Red, theory; black, fact
Last update: 24-14-2025
The commonest protein misfolding disease, Alzheimer’s, features an accumulation of insoluble proteins as amyloid plaques that damage neurons and lead to dementia and death.
The amyloid precipitates from a solution of amyloid beta protein, which forms by a two-step proteolysis of amyloid precursor protein (APP), an integral membrane protein of neurons.
APP is thought to play a role in the initial stage of synaptic plasticity and contains a copper binding site.

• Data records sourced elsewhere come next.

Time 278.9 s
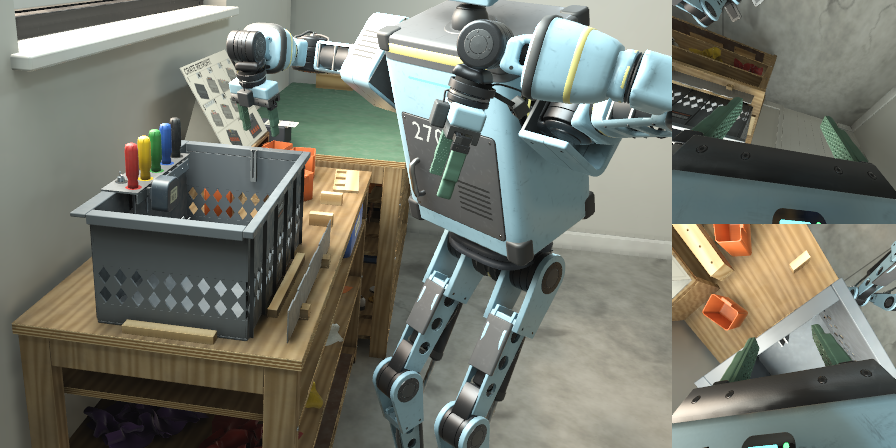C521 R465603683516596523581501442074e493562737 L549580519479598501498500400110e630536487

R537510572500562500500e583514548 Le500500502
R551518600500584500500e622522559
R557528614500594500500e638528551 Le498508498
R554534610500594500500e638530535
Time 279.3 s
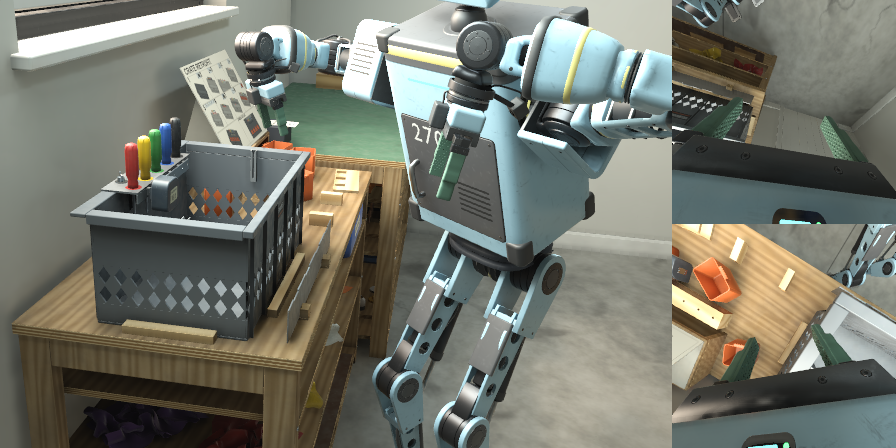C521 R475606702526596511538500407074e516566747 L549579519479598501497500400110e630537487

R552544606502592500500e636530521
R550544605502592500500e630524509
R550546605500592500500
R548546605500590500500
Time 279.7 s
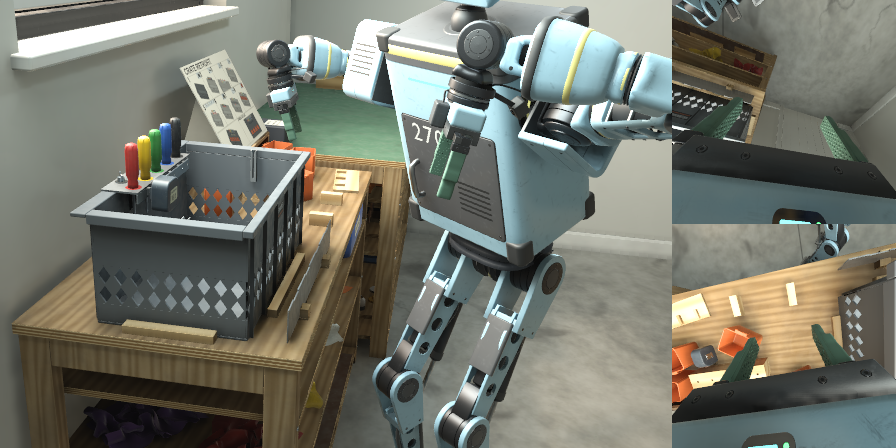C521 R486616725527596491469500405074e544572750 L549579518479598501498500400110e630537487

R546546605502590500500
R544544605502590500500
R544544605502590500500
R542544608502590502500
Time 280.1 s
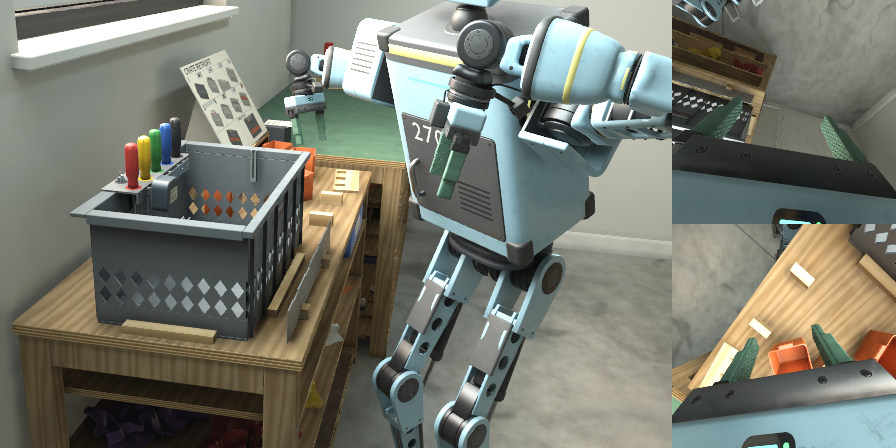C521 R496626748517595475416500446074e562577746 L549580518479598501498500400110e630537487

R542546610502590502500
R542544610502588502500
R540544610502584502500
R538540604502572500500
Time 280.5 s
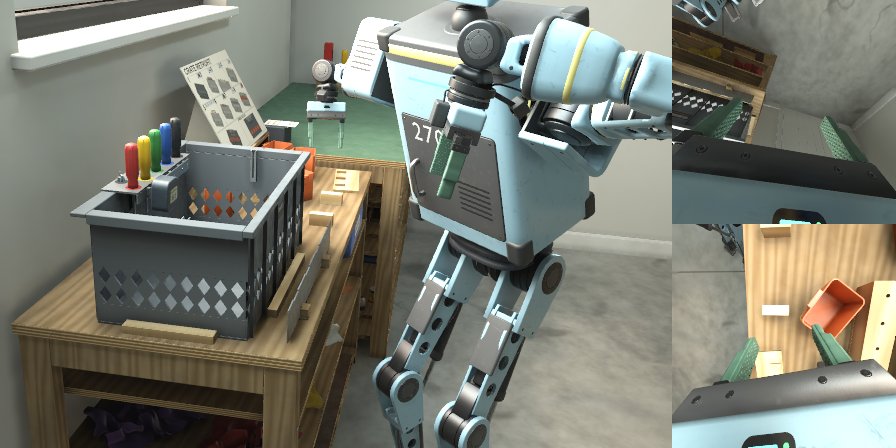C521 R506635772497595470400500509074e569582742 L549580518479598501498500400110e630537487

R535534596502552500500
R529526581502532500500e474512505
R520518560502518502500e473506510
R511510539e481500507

Oxidation of the coordinated copper upon insertion of nascent APP in the plasma membrane could shift the coordination geometry of the copper ion from planar-triangular to pyramidal, with huge changes in the preferred bond angles. If the coordinating protein cannot accommodate these changes without input of activation energy, the result would be a “protein battery”: a protein carrying a metastable “charge” of conformational strain energy. A set mousetrap would be a familiar example of this. The local availability of this energy cache may be necessary to allow brief pre-and-postsynaptic electrical coincidences to be rapidly captured as preliminary synaptic morphological changes. The calcium-binding site next to the copper binding site (growth factor-like domain) may be the electric field sensor. Coincidence detection would involve same-molecule binding of APP molecules on opposite sides of the synaptic cleft, triggered by propagation of unleashed conformational changes from the copper site into the main extracellular domain, called the heparan-binding domain. (Better known parts of the coincidence detecting system are the NMDA receptor and CAM kinase II).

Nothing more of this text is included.